I cannot pretend to understand the ways of the Lord, and I have stopped trying. The position he desires for us to take in relation to him is not one of equals, two partners discussing the right and wrong way to do things. He is the Father, and I am the child, and just as a child does not always like what his father chooses, the child of a truly loving father does not despair in his lack of understanding. He trusts not in the actions of the father but in the heart that he knows the father has toward him.

Here is my prayer for 2016: Lord, make me humbly dependent on you. I am afraid of what might happen when I pray this, because I feel numb and vulnerable and empty. But if you are the God you say you are, you know what I need before I need it. Give me the grace to trust you even when I don't understand.


Tuesday, November 24, 2015

Making Peace with Grief

Grief didn't knock on the door or give me any warning that it had taken up residence. It crept in while I wasn't looking and made its home in every recess of my heart, and it waited. Waited for me to notice it was there.

I felt its presence before I knew its name. My life as a functional person, as a mother and wife, slowly ceased to exist. It wasn't until a friend looked into my eyes and heard me describe what I had been experiencing that I started to grasp what was happening to me, to frame it in a way I could understand. I didn't know how it could define me so quickly and pervasively, but at least I knew what to call it.
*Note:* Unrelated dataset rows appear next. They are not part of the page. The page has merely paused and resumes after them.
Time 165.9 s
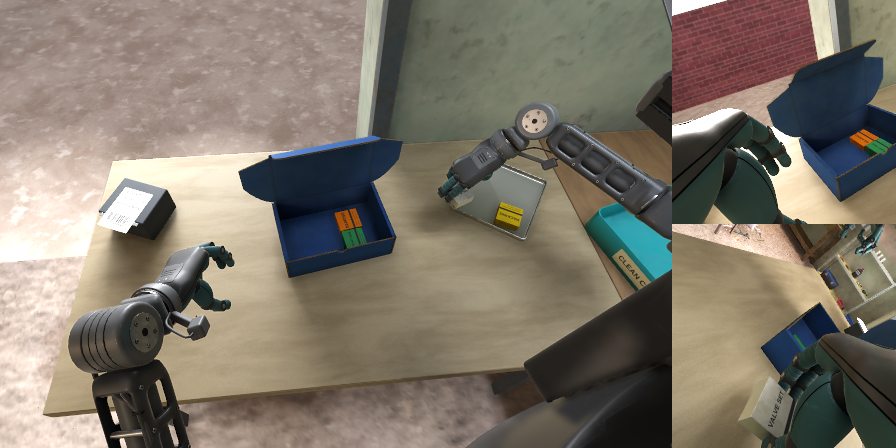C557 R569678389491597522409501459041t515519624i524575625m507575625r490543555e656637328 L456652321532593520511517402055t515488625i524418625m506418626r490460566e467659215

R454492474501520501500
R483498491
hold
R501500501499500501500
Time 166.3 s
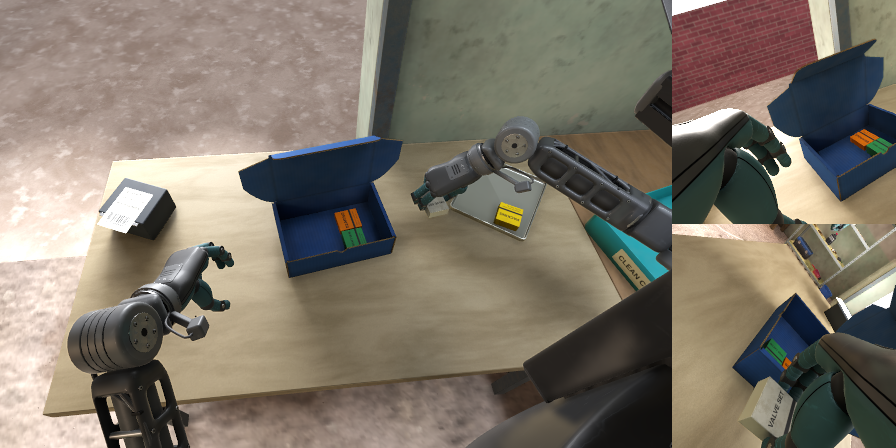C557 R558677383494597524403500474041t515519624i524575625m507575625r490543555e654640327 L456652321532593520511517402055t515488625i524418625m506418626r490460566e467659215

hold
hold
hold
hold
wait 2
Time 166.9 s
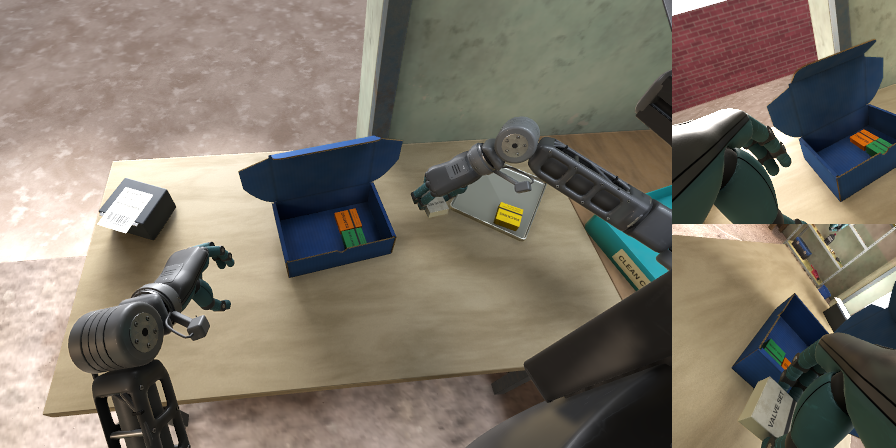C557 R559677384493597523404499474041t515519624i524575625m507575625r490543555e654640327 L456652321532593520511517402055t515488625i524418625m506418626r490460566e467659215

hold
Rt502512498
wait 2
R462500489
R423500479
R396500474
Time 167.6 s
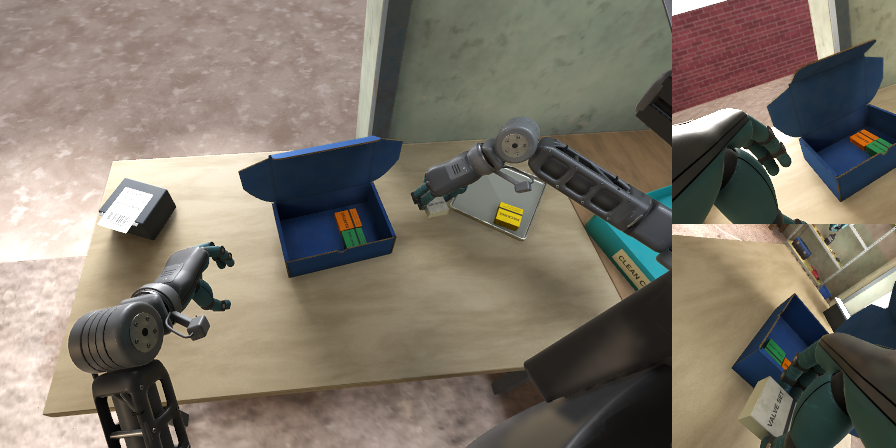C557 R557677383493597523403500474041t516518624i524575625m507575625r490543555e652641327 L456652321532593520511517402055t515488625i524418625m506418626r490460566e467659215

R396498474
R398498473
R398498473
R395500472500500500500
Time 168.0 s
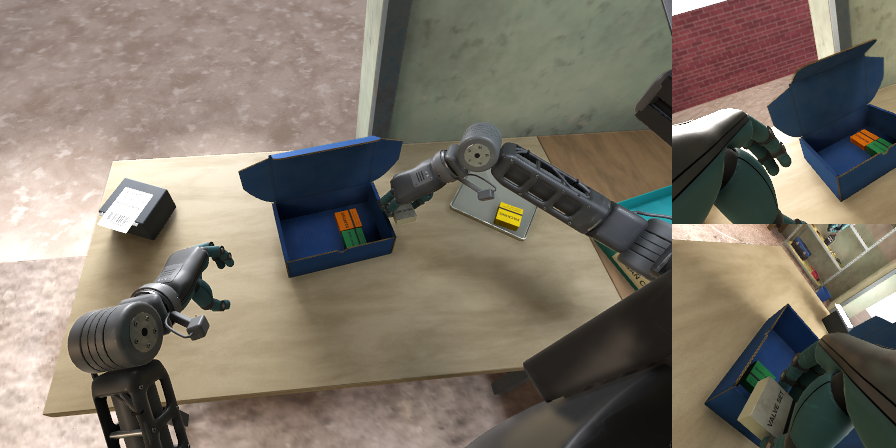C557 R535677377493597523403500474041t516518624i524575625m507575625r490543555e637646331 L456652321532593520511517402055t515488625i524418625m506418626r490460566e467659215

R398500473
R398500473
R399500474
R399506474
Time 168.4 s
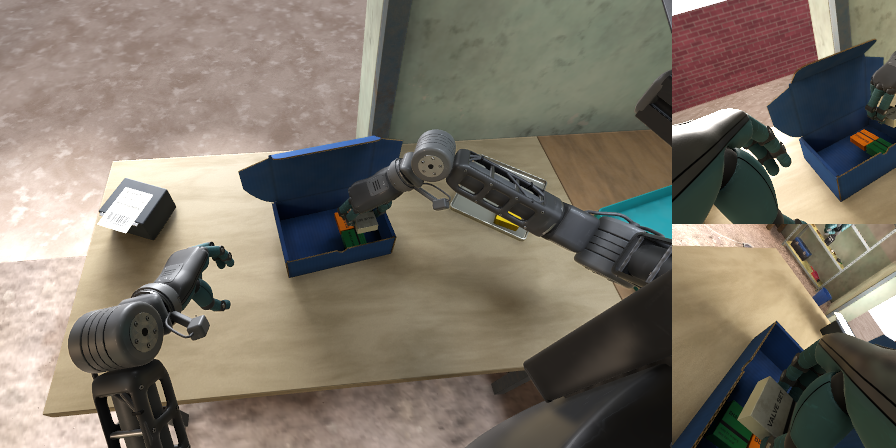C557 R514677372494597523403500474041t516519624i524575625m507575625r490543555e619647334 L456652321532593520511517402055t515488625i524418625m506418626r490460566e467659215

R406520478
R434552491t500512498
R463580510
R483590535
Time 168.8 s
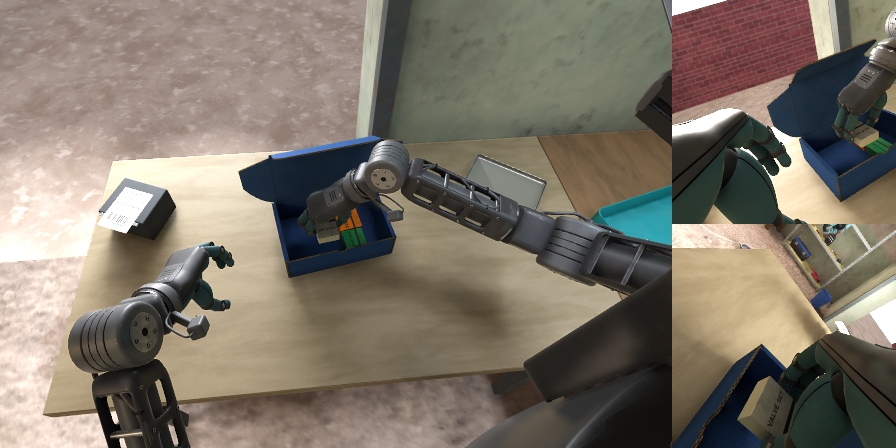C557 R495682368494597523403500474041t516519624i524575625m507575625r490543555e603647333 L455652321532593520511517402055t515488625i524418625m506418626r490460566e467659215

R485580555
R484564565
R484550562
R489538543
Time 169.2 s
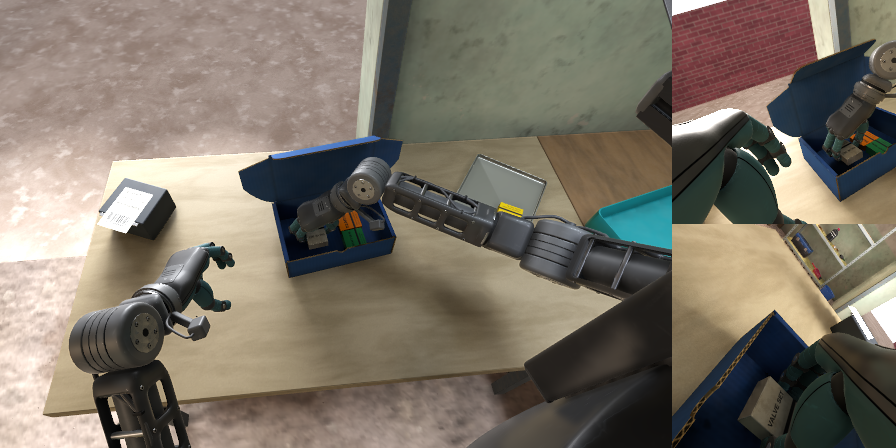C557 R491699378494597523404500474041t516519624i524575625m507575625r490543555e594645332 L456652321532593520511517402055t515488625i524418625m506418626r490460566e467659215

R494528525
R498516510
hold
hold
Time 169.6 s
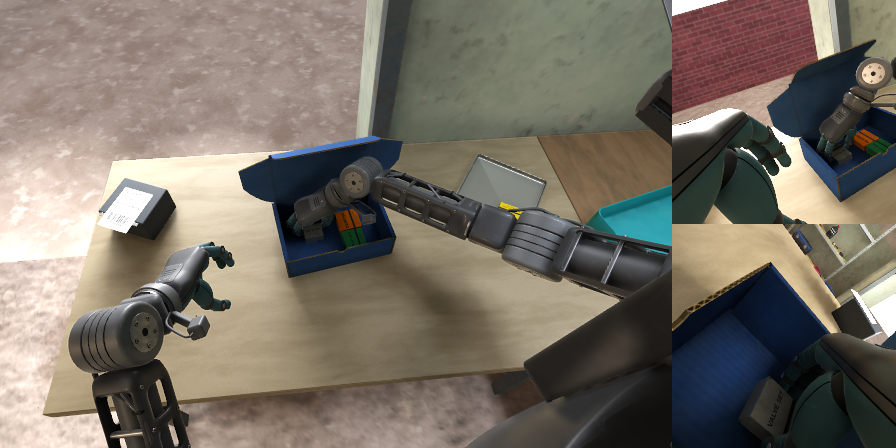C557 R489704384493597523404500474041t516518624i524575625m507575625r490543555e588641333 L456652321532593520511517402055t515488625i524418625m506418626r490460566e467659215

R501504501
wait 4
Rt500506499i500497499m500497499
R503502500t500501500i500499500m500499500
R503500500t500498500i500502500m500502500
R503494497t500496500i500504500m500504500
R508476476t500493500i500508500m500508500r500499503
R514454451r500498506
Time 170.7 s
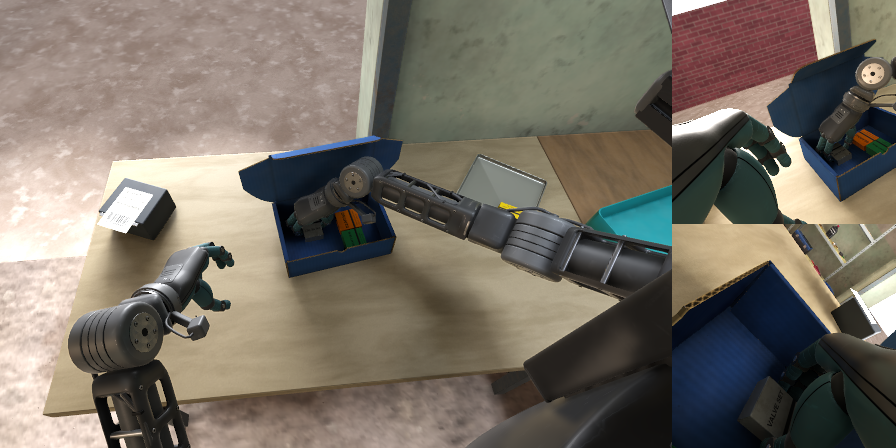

I've learned that there is no timeline for grief. I was at the gym, listening to a podcast where a woman was giving advice to a mother whose six-year-old son was still trying to process the loss of his father, which had happened when he was three years old. She made sure to emphasize that although the freshness of pain may lessen over time, grief and the loss are always part of the story.

You don't get over grief. It's part of you. This helped me to a certain extent, because I was able to see that this grief I have experienced is not an invasive presence that I am going to be spending the next several months trying to get rid of and forget.

Maybe there is a way to make peace with grief.

To see it not as an intruder, but as another chapter of the story that the Lord is writing for my life. It doesn't mean that I rejoice in it. It doesn't mean that I want more things like this to happen to me. But it does mean that I don't have to feel like the aftermath, the sorrow, the tears, has been a waste.

When grief arrived, it found company. Some of its companions have actually been a part of my story for a very long time. Loss and sorrow woke them from their restless slumber. 

If grief was every breath, then depression was cancer. Counseling and medication and getting out of bed each day was the chemotherapy, and I am still doing chemotherapy, four months later.

The difference is, our culture has a language to talk about cancer. It's not pleasant to discuss, and I'm sure that those who have experience with cancer might be slightly offended that I would compare it to depression on any level. I certainly don't intend to offend, but I think the analogy is helpful, because in the same way that no one would ever blame someone for having cancer, when depression has any part of its source in one's biology and physiology, it is no more one's fault for experiencing it. But most people, especially Christians, don't see depression that way. So instead it is treated like a sin, or, at best, like a disease, but a disease that you brought on yourself.

And so this journey begins with me looking grief and anxiety and depression and all their associated friends straight in the eyes and saying, "I see you. I hear you. I know that you are here. But I will not let this part of my life be any kind of ending point. By God's grace, it will be a beginning of me learning how to live well in the midst of you being here. My hope is not in a cure for a disorder, but in a Person, and he has promised never to leave me or forsake me."